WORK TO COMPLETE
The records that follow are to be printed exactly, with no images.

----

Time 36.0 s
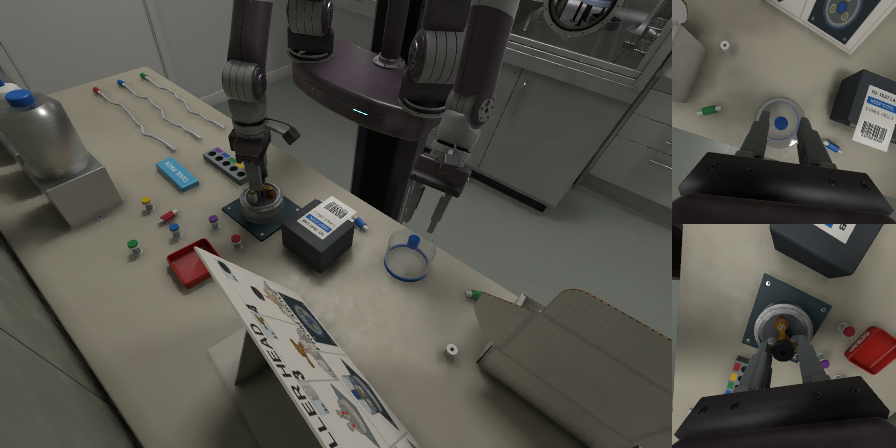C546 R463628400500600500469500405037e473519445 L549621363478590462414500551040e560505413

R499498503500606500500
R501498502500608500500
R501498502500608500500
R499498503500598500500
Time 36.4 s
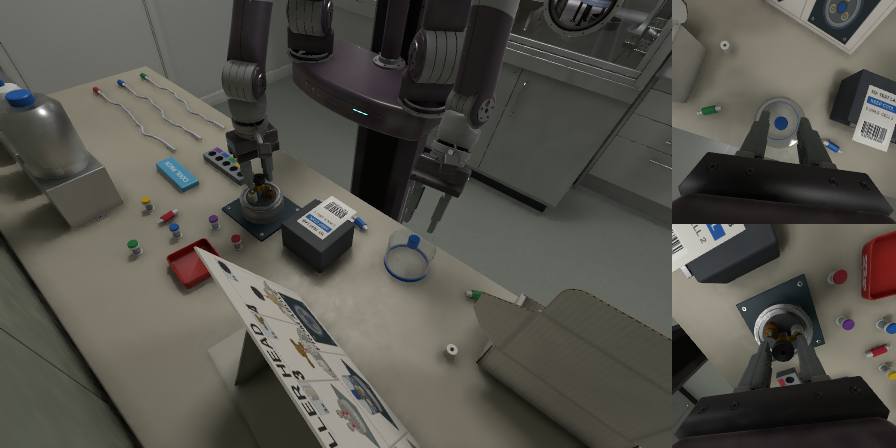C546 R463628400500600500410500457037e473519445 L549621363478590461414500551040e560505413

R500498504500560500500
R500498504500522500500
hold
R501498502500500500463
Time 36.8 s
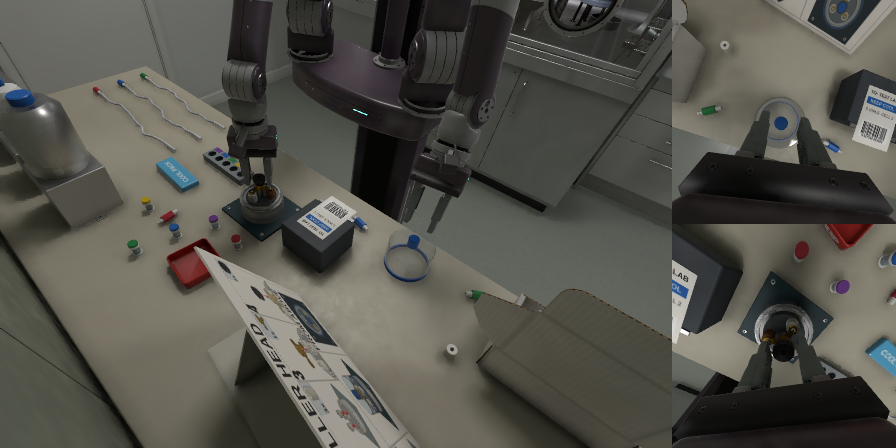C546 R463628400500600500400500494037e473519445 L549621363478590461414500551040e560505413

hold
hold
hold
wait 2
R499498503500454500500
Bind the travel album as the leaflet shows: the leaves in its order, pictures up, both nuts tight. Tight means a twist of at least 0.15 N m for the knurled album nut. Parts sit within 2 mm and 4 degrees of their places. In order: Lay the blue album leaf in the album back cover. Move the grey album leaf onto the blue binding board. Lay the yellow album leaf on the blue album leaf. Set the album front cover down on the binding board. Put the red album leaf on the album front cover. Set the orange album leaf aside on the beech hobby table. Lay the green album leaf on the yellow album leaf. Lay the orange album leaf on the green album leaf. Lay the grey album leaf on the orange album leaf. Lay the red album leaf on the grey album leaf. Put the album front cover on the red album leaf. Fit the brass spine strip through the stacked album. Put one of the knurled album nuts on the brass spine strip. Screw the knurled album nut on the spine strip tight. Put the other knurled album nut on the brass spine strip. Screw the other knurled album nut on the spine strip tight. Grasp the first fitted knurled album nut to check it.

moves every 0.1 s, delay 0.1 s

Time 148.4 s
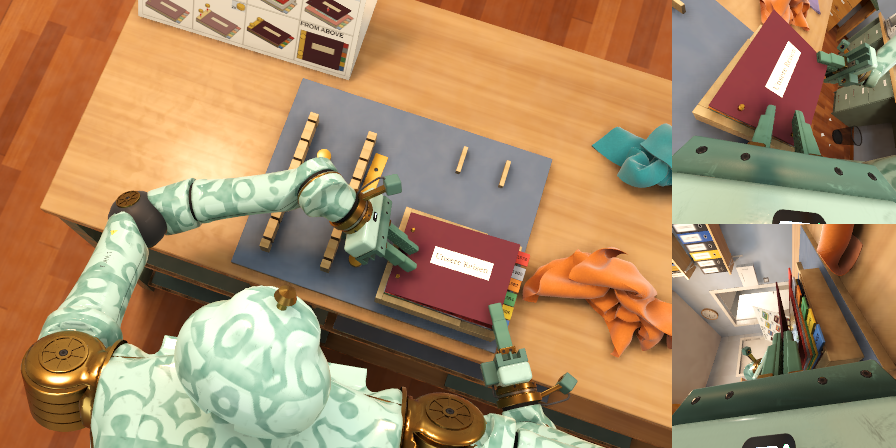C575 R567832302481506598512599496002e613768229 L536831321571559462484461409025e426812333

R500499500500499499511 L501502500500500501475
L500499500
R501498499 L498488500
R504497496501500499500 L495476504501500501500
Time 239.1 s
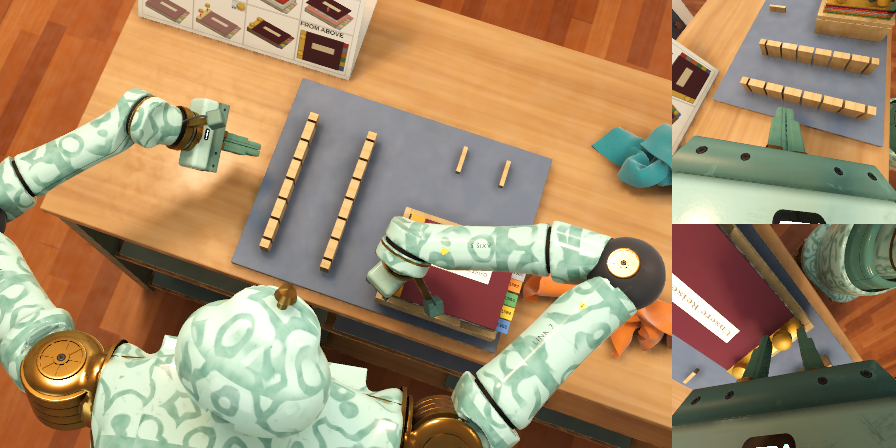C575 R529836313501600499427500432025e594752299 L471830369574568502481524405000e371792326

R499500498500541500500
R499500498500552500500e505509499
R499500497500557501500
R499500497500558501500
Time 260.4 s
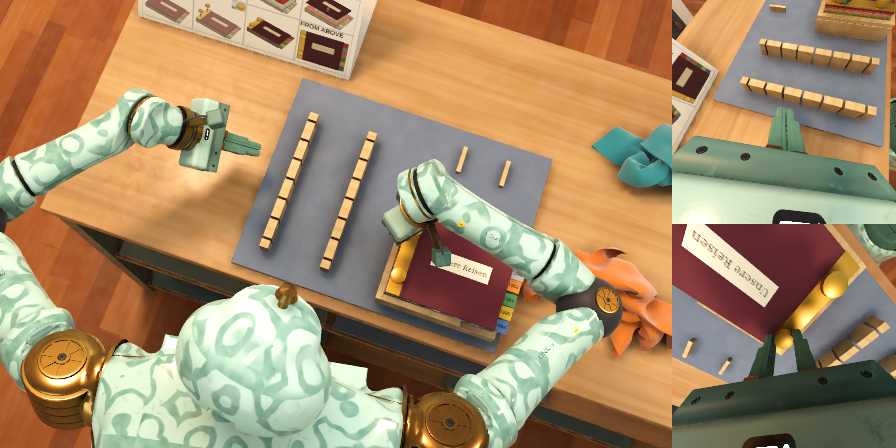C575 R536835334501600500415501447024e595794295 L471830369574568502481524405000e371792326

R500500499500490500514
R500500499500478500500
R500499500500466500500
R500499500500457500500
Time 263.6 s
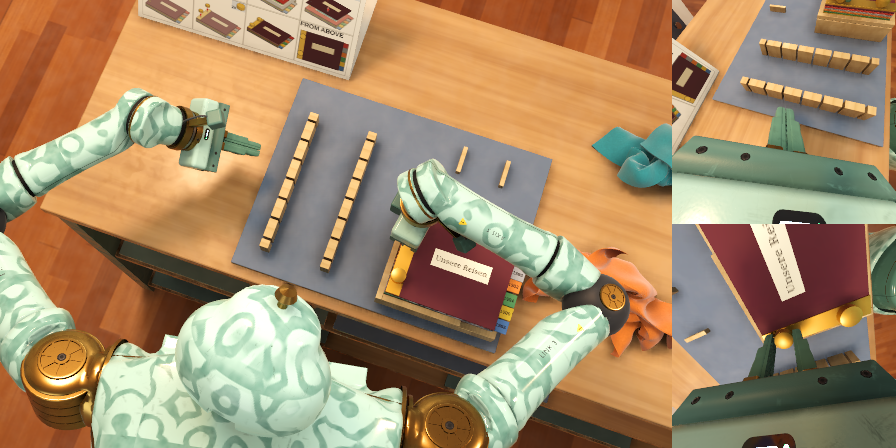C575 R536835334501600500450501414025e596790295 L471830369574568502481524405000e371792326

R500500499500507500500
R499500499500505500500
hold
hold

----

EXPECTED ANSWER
Time 36.0 s
C546 R463628400500600500469500405037e473519445 L549621363478590462414500551040e560505413

R499498503500606500500
R501498502500608500500
R501498502500608500500
R499498503500598500500
Time 36.4 s
C546 R463628400500600500410500457037e473519445 L549621363478590461414500551040e560505413

R500498504500560500500
R500498504500522500500
hold
R501498502500500500463
Time 36.8 s
C546 R463628400500600500400500494037e473519445 L549621363478590461414500551040e560505413

hold
hold
hold
wait 2
R499498503500454500500
Bind the travel album as the leaflet shows: the leaves in its order, pictures up, both nuts tight. Tight means a twist of at least 0.15 N m for the knurled album nut. Parts sit within 2 mm and 4 degrees of their places. In order: Lay the blue album leaf in the album back cover. Move the grey album leaf onto the blue binding board. Lay the yellow album leaf on the blue album leaf. Set the album front cover down on the binding board. Put the red album leaf on the album front cover. Set the orange album leaf aside on the beech hobby table. Lay the green album leaf on the yellow album leaf. Lay the orange album leaf on the green album leaf. Lay the grey album leaf on the orange album leaf. Lay the red album leaf on the grey album leaf. Put the album front cover on the red album leaf. Fit the brass spine strip through the stacked album. Put one of the knurled album nuts on the brass spine strip. Screw the knurled album nut on the spine strip tight. Put the other knurled album nut on the brass spine strip. Screw the other knurled album nut on the spine strip tight. Grasp the first fitted knurled album nut to check it.

moves every 0.1 s, delay 0.1 s

Time 148.4 s
C575 R567832302481506598512599496002e613768229 L536831321571559462484461409025e426812333

R500499500500499499511 L501502500500500501475
L500499500
R501498499 L498488500
R504497496501500499500 L495476504501500501500
Time 239.1 s
C575 R529836313501600499427500432025e594752299 L471830369574568502481524405000e371792326

R499500498500541500500
R499500498500552500500e505509499
R499500497500557501500
R499500497500558501500
Time 260.4 s
C575 R536835334501600500415501447024e595794295 L471830369574568502481524405000e371792326

R500500499500490500514
R500500499500478500500
R500499500500466500500
R500499500500457500500
Time 263.6 s
C575 R536835334501600500450501414025e596790295 L471830369574568502481524405000e371792326

R500500499500507500500
R499500499500505500500
hold
hold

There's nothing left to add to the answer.